When I wrote last year, in the blog posts and subsequent mailing list discussions, I think the fatal mistake that I made was offering a solution instead of just outlining the problem. If I had limited it to “we need a distributed data store”, instead of “we need a distributed data store like Apache Cassandra“, I think much of the negative reaction could have been avoided. There are several such products out there, and who knows? Maybe one of them would be a much better solution than Cassandra. I only knew that I had gotten a proof-of-concept working with Cassandra, so I wanted to let everyone know that it was indeed possible. I was hoping that others would then present their preferred solution, and we could run a series of tests to evaluate them. And while several people did start discussing their ideas, the majority of the community heard ‘Cassandra’, which made them think ‘Java’, which soured the entire proposal in their minds.

So forget about Cassandra. It’s not the important thing. But please consider some distributed database for Nova instead of the current design. What does that design buy us, anyway?
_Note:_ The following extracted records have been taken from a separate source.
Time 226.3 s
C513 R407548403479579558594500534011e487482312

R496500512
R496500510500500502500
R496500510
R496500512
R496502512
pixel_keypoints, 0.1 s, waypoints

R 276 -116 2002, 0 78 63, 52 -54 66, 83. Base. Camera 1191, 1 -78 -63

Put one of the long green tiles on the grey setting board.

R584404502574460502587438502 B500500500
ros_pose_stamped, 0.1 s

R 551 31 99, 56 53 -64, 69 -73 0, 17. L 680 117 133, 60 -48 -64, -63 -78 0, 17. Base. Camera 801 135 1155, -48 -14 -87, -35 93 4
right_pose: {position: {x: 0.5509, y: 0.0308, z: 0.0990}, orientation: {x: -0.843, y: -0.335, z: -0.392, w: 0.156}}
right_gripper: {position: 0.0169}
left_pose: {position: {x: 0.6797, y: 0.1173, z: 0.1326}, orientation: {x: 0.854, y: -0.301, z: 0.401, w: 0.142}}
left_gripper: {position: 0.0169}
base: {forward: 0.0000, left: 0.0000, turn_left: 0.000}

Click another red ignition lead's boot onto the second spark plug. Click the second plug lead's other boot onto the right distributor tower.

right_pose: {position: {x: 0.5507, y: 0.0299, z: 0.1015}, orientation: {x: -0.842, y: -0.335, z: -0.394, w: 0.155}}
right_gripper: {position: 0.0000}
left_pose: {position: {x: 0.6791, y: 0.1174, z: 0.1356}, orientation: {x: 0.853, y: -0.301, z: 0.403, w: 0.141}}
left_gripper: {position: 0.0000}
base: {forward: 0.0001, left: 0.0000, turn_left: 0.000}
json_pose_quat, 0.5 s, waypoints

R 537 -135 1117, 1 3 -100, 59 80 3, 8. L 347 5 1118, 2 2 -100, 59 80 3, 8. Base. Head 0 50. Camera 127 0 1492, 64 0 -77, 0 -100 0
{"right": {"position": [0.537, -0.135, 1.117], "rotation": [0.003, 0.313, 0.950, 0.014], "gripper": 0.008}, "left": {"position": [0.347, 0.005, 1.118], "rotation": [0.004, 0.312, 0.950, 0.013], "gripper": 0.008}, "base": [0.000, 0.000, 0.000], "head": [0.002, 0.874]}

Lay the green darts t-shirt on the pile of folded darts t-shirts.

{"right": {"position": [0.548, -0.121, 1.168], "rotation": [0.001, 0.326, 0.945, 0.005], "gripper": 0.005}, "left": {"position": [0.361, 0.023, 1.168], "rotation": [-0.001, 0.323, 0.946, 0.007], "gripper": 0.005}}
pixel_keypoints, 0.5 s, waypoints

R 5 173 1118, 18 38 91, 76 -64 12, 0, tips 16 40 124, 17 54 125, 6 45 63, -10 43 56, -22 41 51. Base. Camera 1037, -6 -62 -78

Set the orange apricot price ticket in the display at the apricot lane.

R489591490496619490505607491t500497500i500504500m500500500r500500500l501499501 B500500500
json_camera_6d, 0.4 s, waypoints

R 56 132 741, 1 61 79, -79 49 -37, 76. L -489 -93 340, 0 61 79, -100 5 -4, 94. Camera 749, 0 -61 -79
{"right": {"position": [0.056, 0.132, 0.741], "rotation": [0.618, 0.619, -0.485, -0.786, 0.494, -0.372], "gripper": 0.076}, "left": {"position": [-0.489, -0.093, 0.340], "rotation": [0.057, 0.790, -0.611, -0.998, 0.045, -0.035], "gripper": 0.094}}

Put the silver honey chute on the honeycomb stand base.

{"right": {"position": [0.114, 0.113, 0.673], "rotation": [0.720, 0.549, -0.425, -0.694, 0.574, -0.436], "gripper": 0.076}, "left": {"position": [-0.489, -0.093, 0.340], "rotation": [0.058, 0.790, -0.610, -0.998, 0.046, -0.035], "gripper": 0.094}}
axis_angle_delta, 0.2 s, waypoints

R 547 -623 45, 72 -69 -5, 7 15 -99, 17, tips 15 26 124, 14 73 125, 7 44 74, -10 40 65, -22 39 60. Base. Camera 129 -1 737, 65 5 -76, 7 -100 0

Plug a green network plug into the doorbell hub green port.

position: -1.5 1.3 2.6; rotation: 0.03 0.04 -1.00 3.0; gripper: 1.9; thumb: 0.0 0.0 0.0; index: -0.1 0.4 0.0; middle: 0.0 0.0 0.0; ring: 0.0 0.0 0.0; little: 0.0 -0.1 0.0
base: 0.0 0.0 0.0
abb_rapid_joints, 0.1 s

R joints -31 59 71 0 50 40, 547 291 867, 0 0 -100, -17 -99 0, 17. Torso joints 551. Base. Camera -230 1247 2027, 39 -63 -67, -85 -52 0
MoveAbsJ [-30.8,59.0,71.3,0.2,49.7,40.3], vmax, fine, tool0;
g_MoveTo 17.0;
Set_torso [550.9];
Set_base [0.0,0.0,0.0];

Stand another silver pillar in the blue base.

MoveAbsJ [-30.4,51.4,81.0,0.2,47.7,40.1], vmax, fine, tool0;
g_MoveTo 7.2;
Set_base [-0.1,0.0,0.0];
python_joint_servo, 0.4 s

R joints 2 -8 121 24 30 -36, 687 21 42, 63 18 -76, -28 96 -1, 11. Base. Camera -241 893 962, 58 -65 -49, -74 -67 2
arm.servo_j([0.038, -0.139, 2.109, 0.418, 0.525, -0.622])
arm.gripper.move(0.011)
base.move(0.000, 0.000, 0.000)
Failure isolation? So that if a cell goes down or is cut off from the internet, the rest can still continue? That’s exactly what distributed databases are designed to handle. Scalability? I doubt you could get much more scalable than Cassandra, which is used to run, among other things, Netflix and the Apple App Store. I’m sure that other distributed DBs scale as well or better than MySQL. And with a distributed DB, you can then drop the notion of a separate API database and separate cell databases that all have to coordinate with each other to get the information they need, and you can avoid the endless discussions about, say, whether the RequestSpec (the data representing a request to build a VM) belongs in the API layer (since it was received there) or in the cell DB (since that’s where the instance associated with it lives). The data is in the database. Write to it. Query it. Stop making things more complicated than they need to be.